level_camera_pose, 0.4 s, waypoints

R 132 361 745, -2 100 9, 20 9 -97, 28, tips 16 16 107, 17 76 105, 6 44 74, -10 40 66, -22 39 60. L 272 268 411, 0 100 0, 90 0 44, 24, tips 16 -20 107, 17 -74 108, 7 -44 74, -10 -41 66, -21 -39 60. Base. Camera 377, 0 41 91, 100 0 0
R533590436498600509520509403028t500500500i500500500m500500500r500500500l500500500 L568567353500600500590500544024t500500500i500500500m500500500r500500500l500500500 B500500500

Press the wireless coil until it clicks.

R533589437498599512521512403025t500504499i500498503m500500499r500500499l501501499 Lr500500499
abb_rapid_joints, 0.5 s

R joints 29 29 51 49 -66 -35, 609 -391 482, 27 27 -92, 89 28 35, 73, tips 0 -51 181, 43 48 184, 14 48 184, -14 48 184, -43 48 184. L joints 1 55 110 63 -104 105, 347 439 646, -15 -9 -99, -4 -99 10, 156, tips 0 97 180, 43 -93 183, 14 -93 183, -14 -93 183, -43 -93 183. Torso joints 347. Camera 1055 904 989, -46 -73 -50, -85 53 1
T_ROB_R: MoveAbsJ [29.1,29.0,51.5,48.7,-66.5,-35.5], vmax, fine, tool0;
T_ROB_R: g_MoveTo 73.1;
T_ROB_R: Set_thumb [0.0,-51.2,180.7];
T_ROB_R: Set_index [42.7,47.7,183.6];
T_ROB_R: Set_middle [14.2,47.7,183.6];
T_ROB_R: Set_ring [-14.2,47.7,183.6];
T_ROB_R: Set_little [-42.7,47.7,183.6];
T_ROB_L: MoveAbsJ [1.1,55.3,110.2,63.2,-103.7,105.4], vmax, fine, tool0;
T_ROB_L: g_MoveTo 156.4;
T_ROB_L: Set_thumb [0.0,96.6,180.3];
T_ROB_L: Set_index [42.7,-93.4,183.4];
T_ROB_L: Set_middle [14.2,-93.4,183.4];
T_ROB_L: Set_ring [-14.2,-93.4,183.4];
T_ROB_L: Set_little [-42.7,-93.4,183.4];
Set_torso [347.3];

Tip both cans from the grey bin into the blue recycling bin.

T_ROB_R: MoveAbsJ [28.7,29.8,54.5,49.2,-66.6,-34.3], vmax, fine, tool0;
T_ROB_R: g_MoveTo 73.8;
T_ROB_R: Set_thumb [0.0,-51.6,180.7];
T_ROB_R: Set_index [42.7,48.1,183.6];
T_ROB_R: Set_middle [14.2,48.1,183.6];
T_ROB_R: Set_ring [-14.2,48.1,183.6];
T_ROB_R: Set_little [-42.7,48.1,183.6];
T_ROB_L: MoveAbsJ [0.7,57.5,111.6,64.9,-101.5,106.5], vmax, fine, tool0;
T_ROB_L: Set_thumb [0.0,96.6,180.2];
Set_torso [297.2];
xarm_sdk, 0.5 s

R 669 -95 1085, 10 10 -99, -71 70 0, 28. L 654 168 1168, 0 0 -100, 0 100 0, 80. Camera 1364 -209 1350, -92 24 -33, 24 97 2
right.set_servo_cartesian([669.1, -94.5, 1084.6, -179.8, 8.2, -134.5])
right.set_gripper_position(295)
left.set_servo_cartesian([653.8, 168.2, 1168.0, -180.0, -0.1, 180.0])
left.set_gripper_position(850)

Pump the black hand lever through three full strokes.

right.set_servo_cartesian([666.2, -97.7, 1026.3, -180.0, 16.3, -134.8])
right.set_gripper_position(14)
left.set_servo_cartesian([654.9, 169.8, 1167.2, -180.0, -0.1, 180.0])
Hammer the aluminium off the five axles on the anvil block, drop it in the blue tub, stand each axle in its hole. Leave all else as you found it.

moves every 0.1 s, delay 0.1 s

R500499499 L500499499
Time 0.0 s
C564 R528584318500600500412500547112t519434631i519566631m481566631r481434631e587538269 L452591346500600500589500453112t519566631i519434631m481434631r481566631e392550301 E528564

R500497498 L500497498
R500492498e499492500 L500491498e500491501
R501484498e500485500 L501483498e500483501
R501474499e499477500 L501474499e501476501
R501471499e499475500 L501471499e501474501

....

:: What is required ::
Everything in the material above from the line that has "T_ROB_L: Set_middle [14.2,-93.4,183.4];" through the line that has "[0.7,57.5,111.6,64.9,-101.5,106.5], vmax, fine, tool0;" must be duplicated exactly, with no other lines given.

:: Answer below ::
T_ROB_L: Set_middle [14.2,-93.4,183.4];
T_ROB_L: Set_ring [-14.2,-93.4,183.4];
T_ROB_L: Set_little [-42.7,-93.4,183.4];
Set_torso [347.3];

Tip both cans from the grey bin into the blue recycling bin.

T_ROB_R: MoveAbsJ [28.7,29.8,54.5,49.2,-66.6,-34.3], vmax, fine, tool0;
T_ROB_R: g_MoveTo 73.8;
T_ROB_R: Set_thumb [0.0,-51.6,180.7];
T_ROB_R: Set_index [42.7,48.1,183.6];
T_ROB_R: Set_middle [14.2,48.1,183.6];
T_ROB_R: Set_ring [-14.2,48.1,183.6];
T_ROB_R: Set_little [-42.7,48.1,183.6];
T_ROB_L: MoveAbsJ [0.7,57.5,111.6,64.9,-101.5,106.5], vmax, fine, tool0;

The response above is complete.